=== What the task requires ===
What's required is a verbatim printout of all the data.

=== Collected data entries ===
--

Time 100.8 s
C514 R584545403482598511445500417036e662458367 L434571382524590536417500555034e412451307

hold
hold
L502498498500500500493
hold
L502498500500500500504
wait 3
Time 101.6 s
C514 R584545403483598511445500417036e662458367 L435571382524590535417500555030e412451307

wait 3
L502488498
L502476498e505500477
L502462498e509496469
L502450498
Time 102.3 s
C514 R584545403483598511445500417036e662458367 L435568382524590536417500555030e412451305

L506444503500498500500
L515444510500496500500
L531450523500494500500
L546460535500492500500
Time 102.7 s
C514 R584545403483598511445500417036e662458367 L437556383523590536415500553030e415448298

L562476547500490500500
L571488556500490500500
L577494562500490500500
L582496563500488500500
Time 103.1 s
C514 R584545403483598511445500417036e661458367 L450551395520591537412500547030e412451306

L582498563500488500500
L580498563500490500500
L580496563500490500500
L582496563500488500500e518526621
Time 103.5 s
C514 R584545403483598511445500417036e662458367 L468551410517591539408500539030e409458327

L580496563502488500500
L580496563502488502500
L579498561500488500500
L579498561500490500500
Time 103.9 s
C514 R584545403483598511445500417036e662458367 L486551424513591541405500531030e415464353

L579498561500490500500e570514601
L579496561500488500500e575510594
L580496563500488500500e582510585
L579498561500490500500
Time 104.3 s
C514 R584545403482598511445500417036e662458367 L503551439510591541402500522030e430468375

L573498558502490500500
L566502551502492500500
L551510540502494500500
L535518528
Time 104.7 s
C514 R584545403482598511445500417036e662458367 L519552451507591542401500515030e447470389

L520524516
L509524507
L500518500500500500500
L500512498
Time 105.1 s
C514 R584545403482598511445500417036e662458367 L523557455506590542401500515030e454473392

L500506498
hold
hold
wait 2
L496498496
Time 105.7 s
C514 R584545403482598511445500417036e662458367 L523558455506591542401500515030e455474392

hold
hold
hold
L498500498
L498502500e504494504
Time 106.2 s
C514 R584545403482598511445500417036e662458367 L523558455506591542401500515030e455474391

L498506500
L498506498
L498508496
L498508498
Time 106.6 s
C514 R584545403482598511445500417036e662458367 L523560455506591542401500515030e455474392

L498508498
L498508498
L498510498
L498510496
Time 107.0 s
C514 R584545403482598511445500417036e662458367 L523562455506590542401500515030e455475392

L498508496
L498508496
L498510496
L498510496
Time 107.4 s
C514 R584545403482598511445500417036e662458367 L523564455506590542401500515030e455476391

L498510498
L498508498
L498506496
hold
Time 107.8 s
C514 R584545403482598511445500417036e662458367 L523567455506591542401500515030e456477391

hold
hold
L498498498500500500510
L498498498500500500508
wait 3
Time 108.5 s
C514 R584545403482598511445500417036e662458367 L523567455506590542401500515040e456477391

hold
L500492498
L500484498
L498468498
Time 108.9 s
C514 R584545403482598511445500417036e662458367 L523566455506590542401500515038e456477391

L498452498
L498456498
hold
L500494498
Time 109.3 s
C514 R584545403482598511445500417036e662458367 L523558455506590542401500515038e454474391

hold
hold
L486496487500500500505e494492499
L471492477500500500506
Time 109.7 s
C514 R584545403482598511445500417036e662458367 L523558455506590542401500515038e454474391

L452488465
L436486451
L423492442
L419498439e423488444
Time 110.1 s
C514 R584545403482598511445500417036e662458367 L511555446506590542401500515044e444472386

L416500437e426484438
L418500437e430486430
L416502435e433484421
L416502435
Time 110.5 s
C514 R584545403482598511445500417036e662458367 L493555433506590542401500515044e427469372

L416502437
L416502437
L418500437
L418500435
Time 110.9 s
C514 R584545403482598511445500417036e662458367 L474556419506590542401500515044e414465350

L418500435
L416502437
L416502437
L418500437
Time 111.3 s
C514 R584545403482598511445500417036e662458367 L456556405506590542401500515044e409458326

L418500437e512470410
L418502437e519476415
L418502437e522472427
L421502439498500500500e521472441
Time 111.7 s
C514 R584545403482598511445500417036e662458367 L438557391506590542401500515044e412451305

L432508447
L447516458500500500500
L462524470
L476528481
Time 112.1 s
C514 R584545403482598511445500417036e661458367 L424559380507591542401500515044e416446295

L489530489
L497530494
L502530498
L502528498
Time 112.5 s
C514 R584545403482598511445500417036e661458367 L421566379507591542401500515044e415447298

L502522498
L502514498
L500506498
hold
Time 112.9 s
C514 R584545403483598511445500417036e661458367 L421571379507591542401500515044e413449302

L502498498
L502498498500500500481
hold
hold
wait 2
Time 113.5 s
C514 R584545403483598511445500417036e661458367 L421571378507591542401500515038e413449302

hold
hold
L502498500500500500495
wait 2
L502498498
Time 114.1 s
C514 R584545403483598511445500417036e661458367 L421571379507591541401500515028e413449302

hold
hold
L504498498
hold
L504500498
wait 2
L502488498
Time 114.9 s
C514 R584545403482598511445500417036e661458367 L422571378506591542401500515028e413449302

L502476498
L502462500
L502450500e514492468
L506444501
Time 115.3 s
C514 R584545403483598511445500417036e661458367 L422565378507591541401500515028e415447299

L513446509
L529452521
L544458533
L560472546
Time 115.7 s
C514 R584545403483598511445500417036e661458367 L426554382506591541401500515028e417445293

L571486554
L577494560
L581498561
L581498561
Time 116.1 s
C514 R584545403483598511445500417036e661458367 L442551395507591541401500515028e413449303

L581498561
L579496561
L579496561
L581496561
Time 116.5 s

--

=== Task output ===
Time 100.8 s
C514 R584545403482598511445500417036e662458367 L434571382524590536417500555034e412451307

hold
hold
L502498498500500500493
hold
L502498500500500500504
wait 3
Time 101.6 s
C514 R584545403483598511445500417036e662458367 L435571382524590535417500555030e412451307

wait 3
L502488498
L502476498e505500477
L502462498e509496469
L502450498
Time 102.3 s
C514 R584545403483598511445500417036e662458367 L435568382524590536417500555030e412451305

L506444503500498500500
L515444510500496500500
L531450523500494500500
L546460535500492500500
Time 102.7 s
C514 R584545403483598511445500417036e662458367 L437556383523590536415500553030e415448298

L562476547500490500500
L571488556500490500500
L577494562500490500500
L582496563500488500500
Time 103.1 s
C514 R584545403483598511445500417036e661458367 L450551395520591537412500547030e412451306

L582498563500488500500
L580498563500490500500
L580496563500490500500
L582496563500488500500e518526621
Time 103.5 s
C514 R584545403483598511445500417036e662458367 L468551410517591539408500539030e409458327

L580496563502488500500
L580496563502488502500
L579498561500488500500
L579498561500490500500
Time 103.9 s
C514 R584545403483598511445500417036e662458367 L486551424513591541405500531030e415464353

L579498561500490500500e570514601
L579496561500488500500e575510594
L580496563500488500500e582510585
L579498561500490500500
Time 104.3 s
C514 R584545403482598511445500417036e662458367 L503551439510591541402500522030e430468375

L573498558502490500500
L566502551502492500500
L551510540502494500500
L535518528
Time 104.7 s
C514 R584545403482598511445500417036e662458367 L519552451507591542401500515030e447470389

L520524516
L509524507
L500518500500500500500
L500512498
Time 105.1 s
C514 R584545403482598511445500417036e662458367 L523557455506590542401500515030e454473392

L500506498
hold
hold
wait 2
L496498496
Time 105.7 s
C514 R584545403482598511445500417036e662458367 L523558455506591542401500515030e455474392

hold
hold
hold
L498500498
L498502500e504494504
Time 106.2 s
C514 R584545403482598511445500417036e662458367 L523558455506591542401500515030e455474391

L498506500
L498506498
L498508496
L498508498
Time 106.6 s
C514 R584545403482598511445500417036e662458367 L523560455506591542401500515030e455474392

L498508498
L498508498
L498510498
L498510496
Time 107.0 s
C514 R584545403482598511445500417036e662458367 L523562455506590542401500515030e455475392

L498508496
L498508496
L498510496
L498510496
Time 107.4 s
C514 R584545403482598511445500417036e662458367 L523564455506590542401500515030e455476391

L498510498
L498508498
L498506496
hold
Time 107.8 s
C514 R584545403482598511445500417036e662458367 L523567455506591542401500515030e456477391

hold
hold
L498498498500500500510
L498498498500500500508
wait 3
Time 108.5 s
C514 R584545403482598511445500417036e662458367 L523567455506590542401500515040e456477391

hold
L500492498
L500484498
L498468498
Time 108.9 s
C514 R584545403482598511445500417036e662458367 L523566455506590542401500515038e456477391

L498452498
L498456498
hold
L500494498
Time 109.3 s
C514 R584545403482598511445500417036e662458367 L523558455506590542401500515038e454474391

hold
hold
L486496487500500500505e494492499
L471492477500500500506
Time 109.7 s
C514 R584545403482598511445500417036e662458367 L523558455506590542401500515038e454474391

L452488465
L436486451
L423492442
L419498439e423488444
Time 110.1 s
C514 R584545403482598511445500417036e662458367 L511555446506590542401500515044e444472386

L416500437e426484438
L418500437e430486430
L416502435e433484421
L416502435
Time 110.5 s
C514 R584545403482598511445500417036e662458367 L493555433506590542401500515044e427469372

L416502437
L416502437
L418500437
L418500435
Time 110.9 s
C514 R584545403482598511445500417036e662458367 L474556419506590542401500515044e414465350

L418500435
L416502437
L416502437
L418500437
Time 111.3 s
C514 R584545403482598511445500417036e662458367 L456556405506590542401500515044e409458326

L418500437e512470410
L418502437e519476415
L418502437e522472427
L421502439498500500500e521472441
Time 111.7 s
C514 R584545403482598511445500417036e662458367 L438557391506590542401500515044e412451305

L432508447
L447516458500500500500
L462524470
L476528481
Time 112.1 s
C514 R584545403482598511445500417036e661458367 L424559380507591542401500515044e416446295

L489530489
L497530494
L502530498
L502528498
Time 112.5 s
C514 R584545403482598511445500417036e661458367 L421566379507591542401500515044e415447298

L502522498
L502514498
L500506498
hold
Time 112.9 s
C514 R584545403483598511445500417036e661458367 L421571379507591542401500515044e413449302

L502498498
L502498498500500500481
hold
hold
wait 2
Time 113.5 s
C514 R584545403483598511445500417036e661458367 L421571378507591542401500515038e413449302

hold
hold
L502498500500500500495
wait 2
L502498498
Time 114.1 s
C514 R584545403483598511445500417036e661458367 L421571379507591541401500515028e413449302

hold
hold
L504498498
hold
L504500498
wait 2
L502488498
Time 114.9 s
C514 R584545403482598511445500417036e661458367 L422571378506591542401500515028e413449302

L502476498
L502462500
L502450500e514492468
L506444501
Time 115.3 s
C514 R584545403483598511445500417036e661458367 L422565378507591541401500515028e415447299

L513446509
L529452521
L544458533
L560472546
Time 115.7 s
C514 R584545403483598511445500417036e661458367 L426554382506591541401500515028e417445293

L571486554
L577494560
L581498561
L581498561
Time 116.1 s
C514 R584545403483598511445500417036e661458367 L442551395507591541401500515028e413449303

L581498561
L579496561
L579496561
L581496561
Time 116.5 s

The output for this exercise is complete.